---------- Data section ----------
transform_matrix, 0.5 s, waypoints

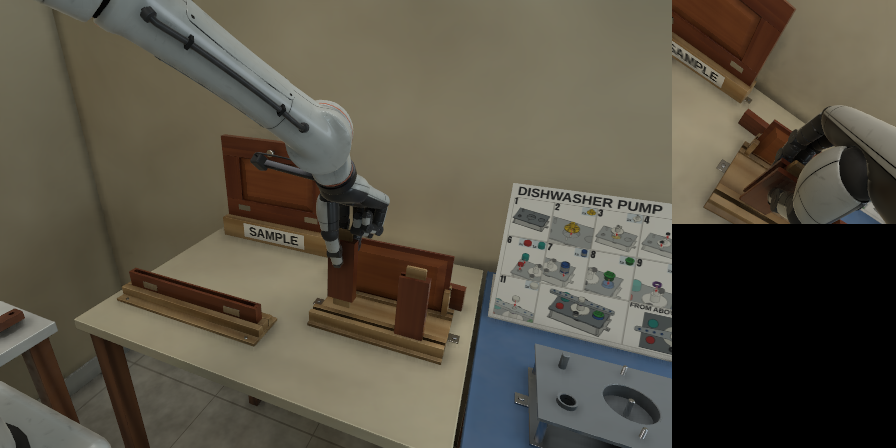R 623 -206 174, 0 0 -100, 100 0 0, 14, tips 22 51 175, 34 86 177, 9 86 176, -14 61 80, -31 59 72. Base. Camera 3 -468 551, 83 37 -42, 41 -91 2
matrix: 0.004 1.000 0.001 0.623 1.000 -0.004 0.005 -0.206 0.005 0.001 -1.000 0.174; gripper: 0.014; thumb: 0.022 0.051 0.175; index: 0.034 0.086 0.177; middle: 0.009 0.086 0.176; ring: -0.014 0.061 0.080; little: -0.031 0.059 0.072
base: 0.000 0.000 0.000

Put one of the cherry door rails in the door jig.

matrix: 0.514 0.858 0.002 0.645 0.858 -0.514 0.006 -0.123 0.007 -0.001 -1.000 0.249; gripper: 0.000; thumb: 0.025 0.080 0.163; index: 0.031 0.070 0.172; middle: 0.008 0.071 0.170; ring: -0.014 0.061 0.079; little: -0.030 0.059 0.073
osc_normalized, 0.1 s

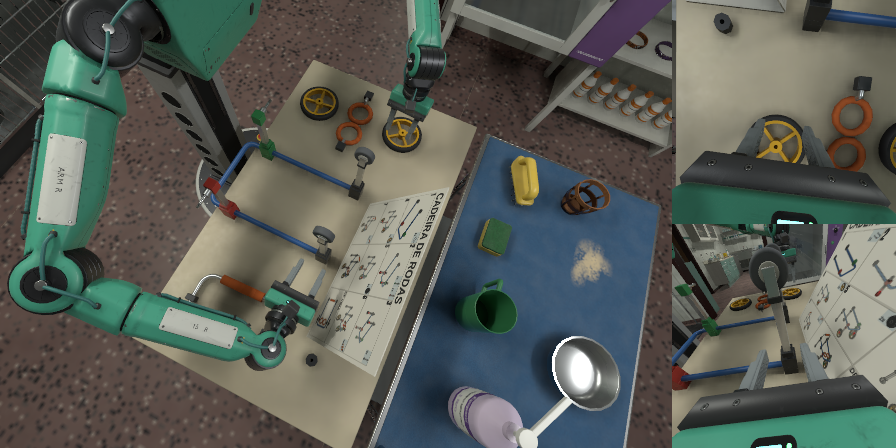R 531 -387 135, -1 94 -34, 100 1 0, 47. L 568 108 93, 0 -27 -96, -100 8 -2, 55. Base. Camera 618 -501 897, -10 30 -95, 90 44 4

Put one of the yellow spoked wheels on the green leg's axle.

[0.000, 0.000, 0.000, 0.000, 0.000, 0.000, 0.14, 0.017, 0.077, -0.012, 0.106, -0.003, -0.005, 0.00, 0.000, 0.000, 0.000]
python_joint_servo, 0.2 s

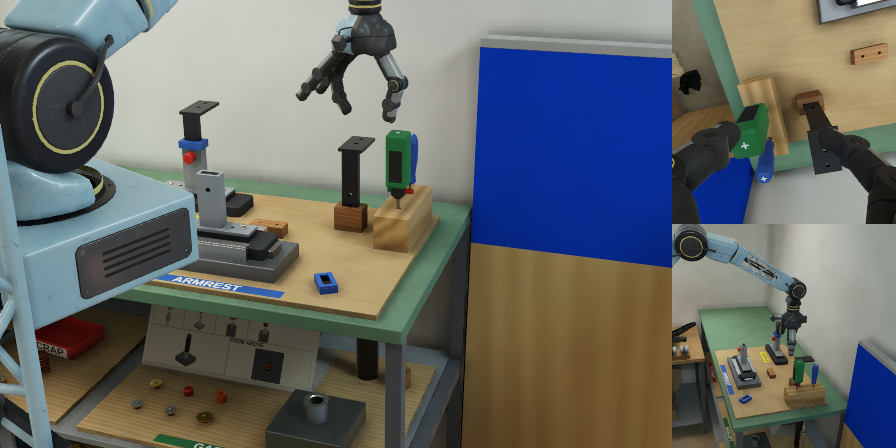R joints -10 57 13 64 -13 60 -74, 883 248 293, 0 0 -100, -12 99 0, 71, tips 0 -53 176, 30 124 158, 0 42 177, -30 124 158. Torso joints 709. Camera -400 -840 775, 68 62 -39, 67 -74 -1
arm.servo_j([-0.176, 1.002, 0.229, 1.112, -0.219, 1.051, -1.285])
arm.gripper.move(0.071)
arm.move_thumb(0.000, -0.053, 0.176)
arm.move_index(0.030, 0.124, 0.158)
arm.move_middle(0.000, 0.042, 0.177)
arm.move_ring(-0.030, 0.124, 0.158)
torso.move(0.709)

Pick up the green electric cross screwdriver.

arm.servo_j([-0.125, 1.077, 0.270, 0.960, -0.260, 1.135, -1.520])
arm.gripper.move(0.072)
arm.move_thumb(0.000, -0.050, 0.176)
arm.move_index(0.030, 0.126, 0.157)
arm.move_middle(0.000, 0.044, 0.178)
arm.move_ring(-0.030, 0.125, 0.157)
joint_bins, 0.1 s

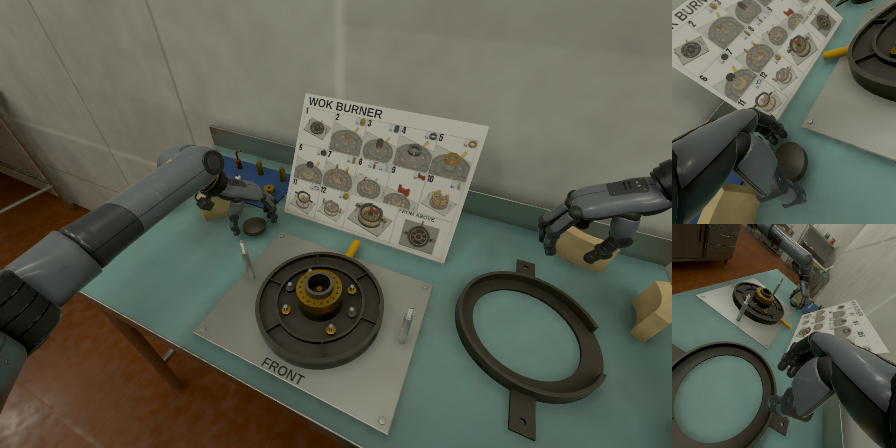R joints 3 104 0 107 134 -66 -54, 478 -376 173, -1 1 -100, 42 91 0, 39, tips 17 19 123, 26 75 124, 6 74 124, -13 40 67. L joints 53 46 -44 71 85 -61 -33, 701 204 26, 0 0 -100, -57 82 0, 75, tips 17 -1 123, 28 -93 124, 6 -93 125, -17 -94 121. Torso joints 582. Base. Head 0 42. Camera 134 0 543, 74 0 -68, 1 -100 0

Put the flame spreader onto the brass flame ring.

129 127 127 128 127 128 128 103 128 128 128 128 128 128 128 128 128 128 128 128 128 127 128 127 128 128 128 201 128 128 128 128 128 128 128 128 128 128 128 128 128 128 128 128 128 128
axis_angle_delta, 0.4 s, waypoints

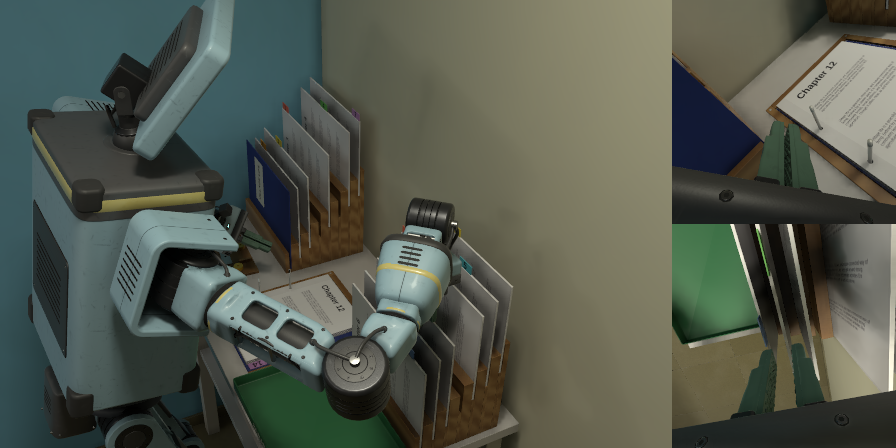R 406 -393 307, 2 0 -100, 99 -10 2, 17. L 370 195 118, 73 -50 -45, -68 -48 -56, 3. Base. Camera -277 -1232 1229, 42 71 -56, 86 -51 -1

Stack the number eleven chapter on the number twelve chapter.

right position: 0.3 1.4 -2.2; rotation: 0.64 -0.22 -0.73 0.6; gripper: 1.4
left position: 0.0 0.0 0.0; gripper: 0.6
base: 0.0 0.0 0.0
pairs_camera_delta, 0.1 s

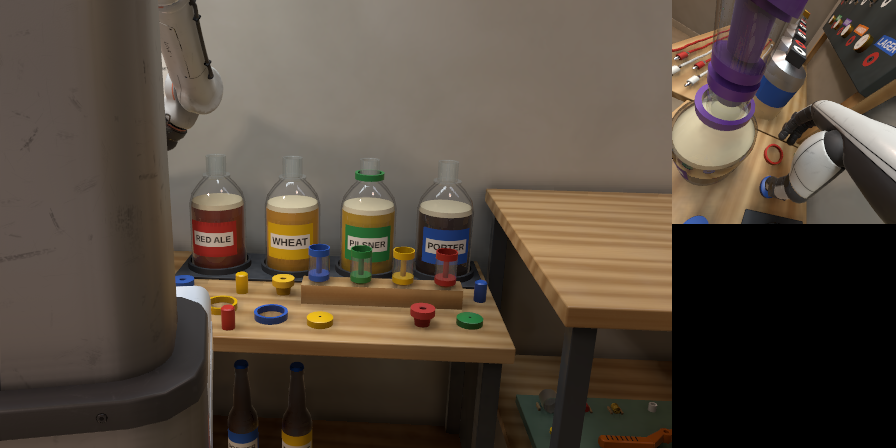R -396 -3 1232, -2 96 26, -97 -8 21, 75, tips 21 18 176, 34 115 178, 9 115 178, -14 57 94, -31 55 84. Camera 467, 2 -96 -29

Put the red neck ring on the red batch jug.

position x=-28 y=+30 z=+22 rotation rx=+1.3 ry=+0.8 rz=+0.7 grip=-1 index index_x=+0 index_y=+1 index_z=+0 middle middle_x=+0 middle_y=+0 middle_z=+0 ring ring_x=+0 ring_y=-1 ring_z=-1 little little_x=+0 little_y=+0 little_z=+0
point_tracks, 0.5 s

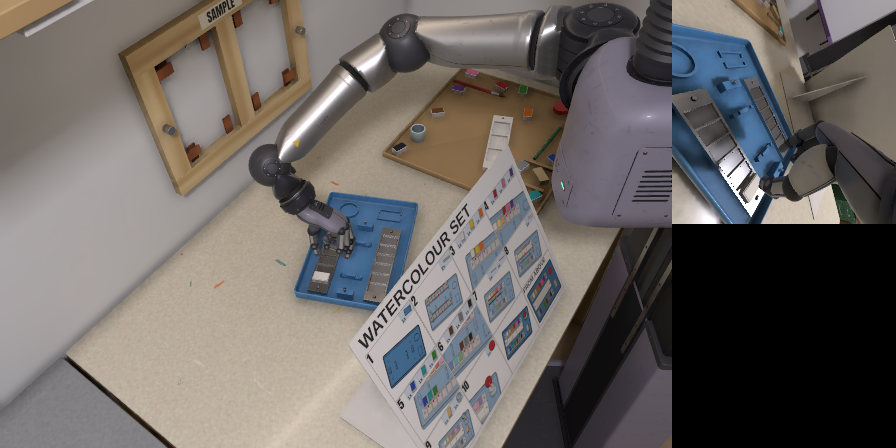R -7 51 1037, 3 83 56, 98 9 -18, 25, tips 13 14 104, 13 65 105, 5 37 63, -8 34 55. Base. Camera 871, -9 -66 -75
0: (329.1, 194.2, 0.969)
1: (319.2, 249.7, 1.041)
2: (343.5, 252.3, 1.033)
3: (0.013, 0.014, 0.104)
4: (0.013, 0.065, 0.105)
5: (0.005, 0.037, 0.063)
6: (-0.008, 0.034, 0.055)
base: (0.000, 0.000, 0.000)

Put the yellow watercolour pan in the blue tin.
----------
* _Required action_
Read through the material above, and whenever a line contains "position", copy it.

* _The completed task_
right position: 0.3 1.4 -2.2; rotation: 0.64 -0.22 -0.73 0.6; gripper: 1.4
left position: 0.0 0.0 0.0; gripper: 0.6
position x=-28 y=+30 z=+22 rotation rx=+1.3 ry=+0.8 rz=+0.7 grip=-1 index index_x=+0 index_y=+1 index_z=+0 middle middle_x=+0 middle_y=+0 middle_z=+0 ring ring_x=+0 ring_y=-1 ring_z=-1 little little_x=+0 little_y=+0 little_z=+0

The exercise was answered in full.